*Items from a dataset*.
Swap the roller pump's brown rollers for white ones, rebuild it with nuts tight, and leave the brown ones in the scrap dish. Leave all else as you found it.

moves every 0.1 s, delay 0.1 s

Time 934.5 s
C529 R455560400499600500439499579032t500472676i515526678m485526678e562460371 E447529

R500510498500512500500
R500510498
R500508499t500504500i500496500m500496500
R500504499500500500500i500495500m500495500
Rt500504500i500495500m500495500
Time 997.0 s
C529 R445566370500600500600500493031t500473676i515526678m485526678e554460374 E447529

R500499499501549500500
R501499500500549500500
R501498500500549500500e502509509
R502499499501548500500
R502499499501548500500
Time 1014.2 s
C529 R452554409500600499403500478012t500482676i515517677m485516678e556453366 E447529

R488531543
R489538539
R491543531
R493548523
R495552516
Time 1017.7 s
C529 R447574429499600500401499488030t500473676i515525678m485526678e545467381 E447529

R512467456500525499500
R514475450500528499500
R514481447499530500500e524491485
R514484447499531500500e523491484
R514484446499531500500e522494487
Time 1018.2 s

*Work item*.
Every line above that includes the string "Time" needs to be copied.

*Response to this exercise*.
Time 934.5 s
Time 997.0 s
Time 1014.2 s
Time 1017.7 s
Time 1018.2 s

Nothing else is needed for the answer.